Sorry for the delay in writing a new post. You always think you'll have time for things other than baseball during the season, but your whole life is on the field and in the clubhouse. I have loved reading all your comments ... Arriving new last year to this team, I didn't know what to expect from the fans. Now there's no doubt that you are behind me and behind this team. And that's what it's all about.
But back to trying to figure out where all the time goes during a baseball day.

I get to the ballpark three or four hours before the first pitch, as most of the guys do. I change out of my street clothes. Go to the trainer's room for treatment. Take care of business like opening mail, ordering bats or other equipment from Murph, our great clubhouse manager. I talk to reporters if any of them need me for anything. I meet with Dave Righetti, the pitching coach, and Mark Gardner, the bullpen coach, and the pitchers to go over the hitters we'll be facing. Then I take the field for batting practice.
Then for an hour or so before the game, I like to put on my headphones and listen to my iPod, getting myself focused and ready.
I needed all the focus I could get for that 13-inning game against the Padres last week. People asked me later how my knees and legs felt from squatting for so long, but during the game I don't feel any soreness or pain. I'm so focused. I'm running on adrenaline. But I felt it later, needless to say, despite my usual 10-minute soak in a cold tub to rejuvenate the muscles.
Let me tell you, it's no fun sinking into a cold tub after a chilly night game. But it's the best thing for a battered body, so you do it.
One of the things I loved about that game, other than the fact we won -- and that I managed to hit a home run to tie the game, 1-1, in the ninth -- was watching Bochy move the chess pieces. A game like that is where the beauty of a manager comes in.
That kind of game is the true test of a manager. He has to make all those moves to keep his team in the game as each inning goes by. He has to make sure everything's OK, that we're not caught short on the bench, that we have the right guys in the right places at the right times. He did an unbelievable job.
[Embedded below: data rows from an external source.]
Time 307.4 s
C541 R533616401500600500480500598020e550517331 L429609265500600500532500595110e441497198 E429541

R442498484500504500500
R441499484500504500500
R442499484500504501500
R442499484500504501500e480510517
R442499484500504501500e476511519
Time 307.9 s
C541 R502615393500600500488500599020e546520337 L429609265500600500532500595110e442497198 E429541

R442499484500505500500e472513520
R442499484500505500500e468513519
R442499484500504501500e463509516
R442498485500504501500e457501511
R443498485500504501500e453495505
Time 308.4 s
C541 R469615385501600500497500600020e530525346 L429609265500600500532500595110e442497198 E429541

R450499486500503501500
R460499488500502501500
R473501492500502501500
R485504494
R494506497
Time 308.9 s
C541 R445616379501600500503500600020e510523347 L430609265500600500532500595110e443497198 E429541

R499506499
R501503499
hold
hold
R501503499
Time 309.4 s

After a game like that, I can't sleep. I can't sleep after a lot of games, actually, even the ones we win. My eyes are open and I'm replaying almost every single pitch in my head. I second-guess myself. Maybe that guy wouldn't have gotten a hit if I had called something else. Most of the time your mind is going crazy. You know things are going to happen in a game that you have no control over, and you tell yourself that, but I have a tough time letting go. It's something I should probably work on. Or maybe that intensity off the field is what keeps me so focused on the field.
Boch gave me the day off after the 13-inning game to rest my legs, so I got to watch Steve Holm behind the plate. Steve is 28 years old and in the Major Leagues for the first time. He had never played higher than Double-A and suddenly he found himself making the team out of Spring Training, surprising everyone. Steve is such a great, great guy. I love Steve. He listens. He's always asking questions. We're always talking in the dugout about the game, whether he's catching or I am. Neither of us ever feels like we're out there by ourselves.
We talked about his play at the plate in the wild 10-9 game Saturday against the Reds. In the seventh inning, Joey Votto slid in around Steve's glove even though it looked like the throw got there in time. To people who don't know catching, it might have seemed that Steve "missed" the tag. But Steve did exactly the right thing.
The throw came to the right side of the plate. So Steve had to be looking to the right side -- while the runner was barreling toward the plate on his left. The catcher can't see the runner. We don't have eyes in the backs of our heads. So what he has to do, as soon as he catches the ball, is wheel around and slap the glove on the ground where the runner is going to slide.
In Steve's case, he actually swung around so quickly, he got his glove down a split-second before Votto arrived, and so Votto was about to slide around the glove.
A similar thing happened to me in Arizona. Brandon Webb stepped over my glove as I swung around to tag him.
(I hope Steve spent more time after the Reds game thinking about the huge double he hit to keep us battling back rather than the play at the plate.)
I took a second day off on Sunday to refresh my legs, but I'm back in the lineup tonight against Colorado. I miss being on the field when I take a day off. But as I said in my first posting, this is a marathon, not a sprint, and we have to take care of our bodies so they're as ready to do battle on the last day of the season as on the first.
I remember as a young player, new to the league, I wanted to make my body the strongest it could be. I had seen all the "Rocky" movies and decided to train like him. When I returned to Puerto Rico in the offseason, I worked out by cutting down trees, pulling tractor tires, running in the sand, running the hills. The local people started calling me "caballo loco" 0- crazy horse. I don't train that way any more, but I know my body has to be in top shape to last through a 162-game season -- especially if we have more of those 13-inning nights.
Keep writing! I appreciate every minute you spend reading this and every kind word you send my way.
I'll try to check back before we go back on the road Thursday.